There is also a lot of interest in molecules from halophiles, which thrive in salty conditions. Some compounds are used as an additive for cosmetics and have various applications in dermatology. Others can be used to break down lactose in milk, she says.

Thermophiles have been the darlings of bio prospecting for some time, mainly because of their use in gene cloning. "If you want to clone a gene or amplify a piece of DNA – in forensic science, for example – you identify the DNA of something with a small trace," explains Francesca Paradisi of the UCD School of Chemistry and Chemical Biology. "Then a thermophilic enzyme known as Taqpolymerase is used to amplify the DNA. This discovery has led to major progress in this field."

Researcher Brian E Jones of Dutch Industrial biotechnology giant Genencor, has travelled extensively around the globe to search for extreme enzymes. “We spent the 1980s mainly searching for new thermophiles that degraded wood without the need for oxygen,” he says. “Up until a few years, no one believed that bacteria could grow in hot environments.

“A few pioneering scientists were beginning to demonstrate that hot springs had thriving microbial populations. Initially we sampled hot springs in Italy and later went on to get samples from Iceland, Java and New Zealand. Many of the organisms we isolated were new (at the time), because they did not conform to the description of any known bacterium.”

While bio prospectors have been looking for thermophiles for decades, the search for those living in colder conditions is relatively new. “It has only just dawned on scientists that enzymes that are only active at low temperatures could have a lot of value, particularly in the context of the food industry,” says Prof Paul Engel of the UCD School of Biomolecular and Biomedical Science. “If you want to process something that is temperature sensitive and will lose its flavour if heated – like yoghurt – then treating it at a low temperature, with the assistance of a psychrophilic enzyme, solves the problem.”

Antarctica is characterised as a cold and dry place, locally also salty, and exposed to high levels of UV radiation. Psychrophilic, xerophilic (which survive with little water) and halophilic organisms are said to thrive there. There has been a lot of activity at the South Pole of late where a “bio gold rush” of sorts has been ongoing for the last decade.

You never know where you might have to go looking for the next big thing. Some fish that live in Antarctic waters have a natural “antifreeze” in their blood that stops ice crystals forming inside them. One such anti-freeze chemical is a glycoprotein. “Unilever adds this protein to its ice cream to improve the texture,” says UCD’s Irwin.

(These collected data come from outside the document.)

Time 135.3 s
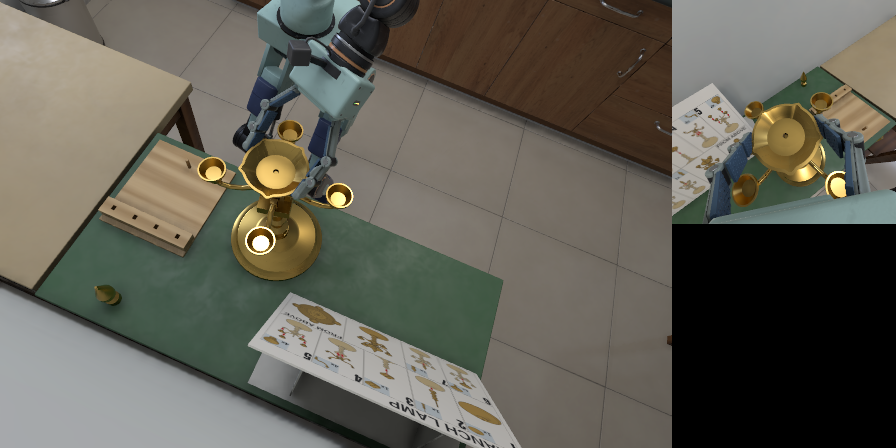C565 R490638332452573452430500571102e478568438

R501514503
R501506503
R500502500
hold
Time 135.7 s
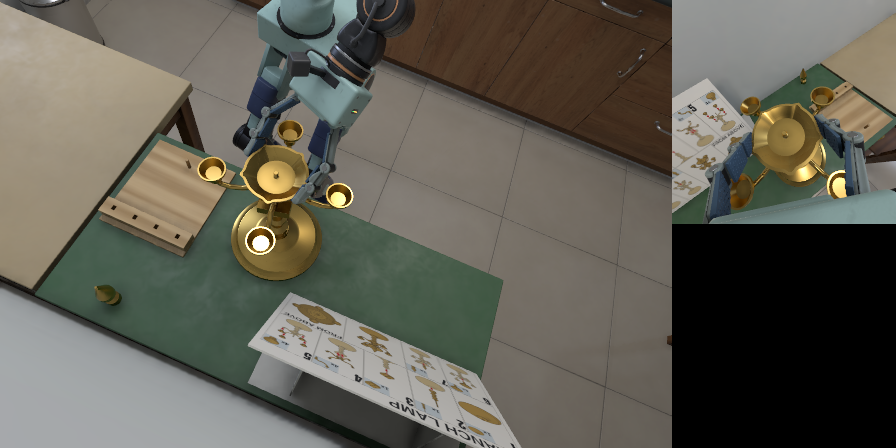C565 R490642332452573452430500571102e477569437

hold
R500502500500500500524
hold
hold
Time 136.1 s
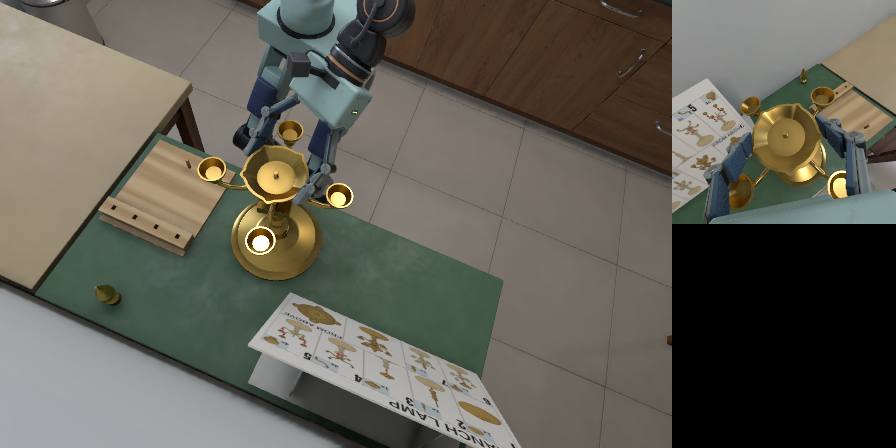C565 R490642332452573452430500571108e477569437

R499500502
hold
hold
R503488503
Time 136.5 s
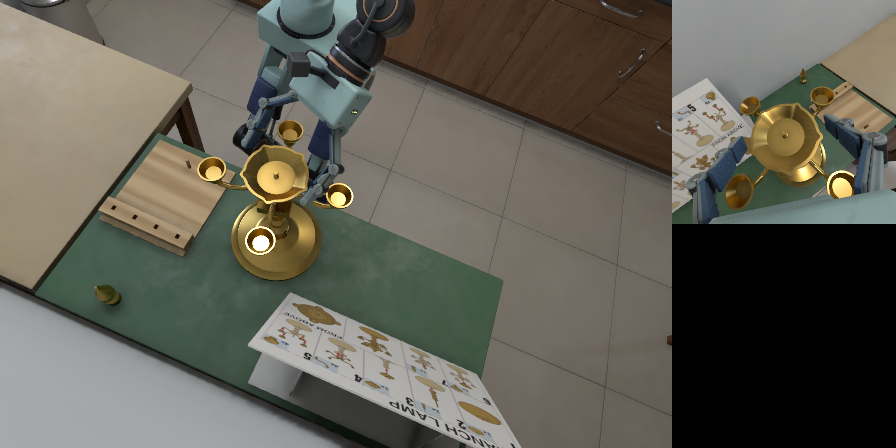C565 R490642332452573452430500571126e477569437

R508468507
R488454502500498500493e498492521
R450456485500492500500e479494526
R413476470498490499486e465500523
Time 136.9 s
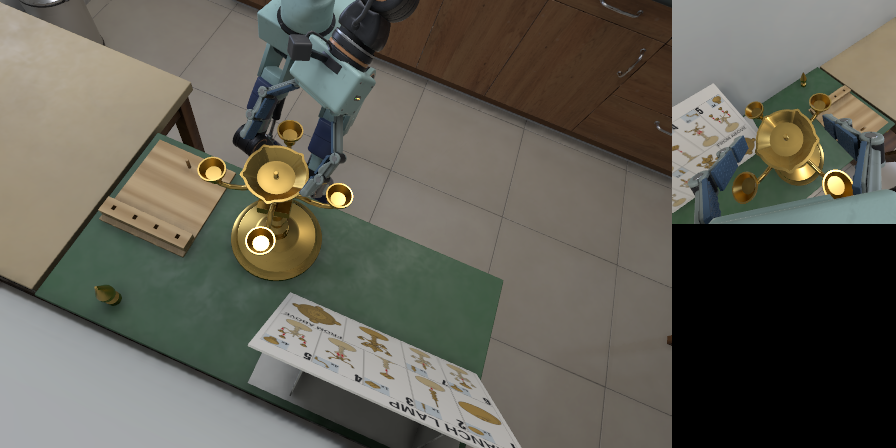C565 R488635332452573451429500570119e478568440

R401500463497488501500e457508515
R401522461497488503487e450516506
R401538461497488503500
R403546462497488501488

Spanish scientists have extracted proteins from an Antarctic bacteria used to treat damaged hair, skin and nails as well as having wound-healing properties. Another product with anti-cancer properties patented by Russian scientists has been extracted from Antarctic black yeast.

The question of intellectual property rights and ecosystem damage, however, tends to darken the image of the 21st-century gold rush. The Antarctic is considered politically neutral (its status is regulated by the 1959 Antarctic Treaty). The problem is that no one country or organisation owns the genetic resources there. This means eco-system damage is likely happening but going unpunished.

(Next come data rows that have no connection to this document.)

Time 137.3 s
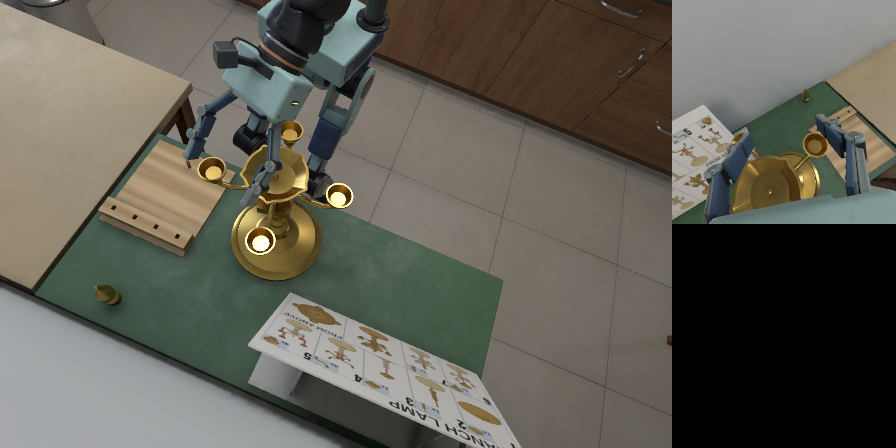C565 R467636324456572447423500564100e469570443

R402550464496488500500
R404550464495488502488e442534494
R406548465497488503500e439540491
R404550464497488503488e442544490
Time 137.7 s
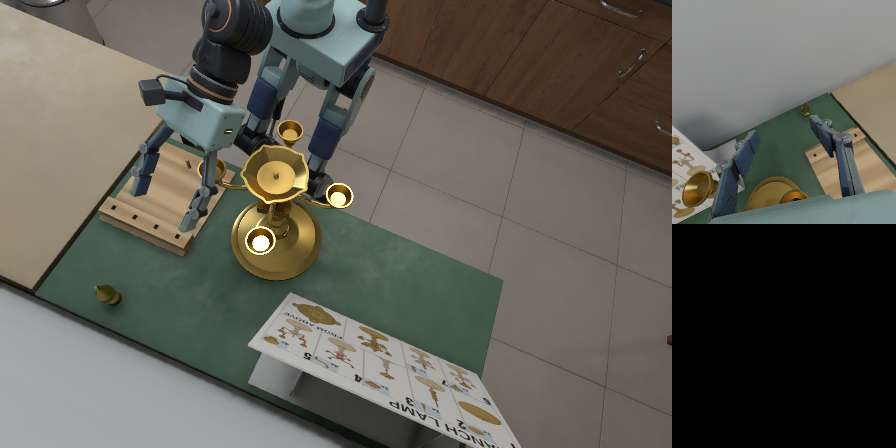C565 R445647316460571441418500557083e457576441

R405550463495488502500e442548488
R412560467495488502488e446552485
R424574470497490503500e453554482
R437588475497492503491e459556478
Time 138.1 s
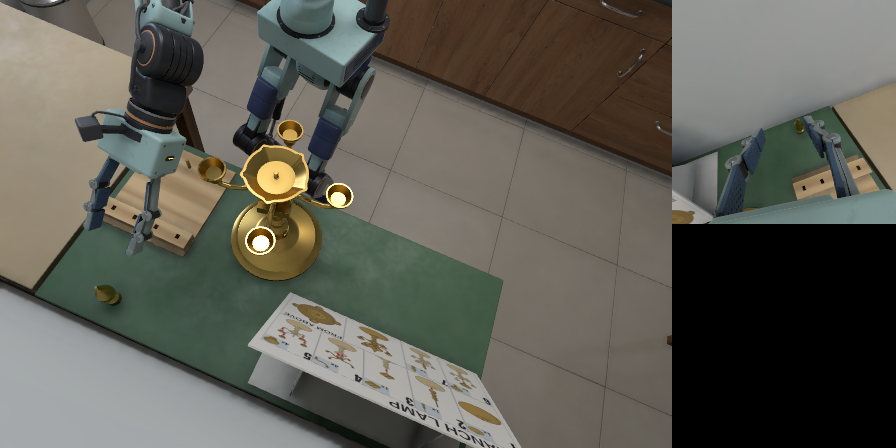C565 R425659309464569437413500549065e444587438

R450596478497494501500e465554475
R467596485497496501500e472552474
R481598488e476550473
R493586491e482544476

There has also been criticism of scientists travelling to parts of Asia, Africa and South America to exploit the value of locally found organisms that the native population are ill equipped to exploit themselves.

The law has yet to catch up with the growing levels of activity in this area but nations are getting more conscious of what micro resources they have. “Countries of origin are now very much aware of the biotechnological potential of newly discovered strains and object to exporting them,” says Prof Erwin Galinski, managing director of the Institute of Microbiology and Biotechnology in Bonn.

“The problem with microbes is that they are universal [they spread around the globe with trade and air streams] and can be isolated anywhere. It is therefore almost impossible to prove the original source of isolation.”

Bio piracy vs bio prospecting

BIO PROSPECTING can be very beneficial in terms of advancing medical and scientific research. But at what cost? Bio piracy is the commercial use of naturally occurring biological materials by a technologically advanced country or business without just return afforded to the nation in which the material derived. This has been a controversial issue in recent years.

Loving your new stone-washed jeans? That look is in fact created by an enzyme found in Lake Bogoria in Kenya. The enzyme was extracted and processed in the late 1980s and is now owned by Californian company Genencor International. In 2004, Kenyan authorities brought an international lawsuit against Genencor for what they believed to be a violation of intellectual property rights law. The issue remains unresolved.

International law is not clear in this area. Developing countries argue scientists from multinational corporations are prospecting for species in their extreme climates and then guarding their discoveries by, for example, using “breeders’ rights”.

“They are not so much patenting/intellectual property rights issues as issues under the Biodiversity Convention (1992),” says Brian E Jones of Genencor International.

“A lot of countries do not have the specific instruments in place to deal with this issue. In those countries that have legislation it is frequently such a bureaucratic nightmare that I doubt many companies are prepared to go down that road. We are certainly not.”

The X philes

ThermophilesThrive at high temperatures (between 45 and 122 degrees)

PsychrophilesPrefer living at low temperatures (-15 to +10 degrees)

AcidophilesThrive under highly acidic conditions (at ph 2 or below)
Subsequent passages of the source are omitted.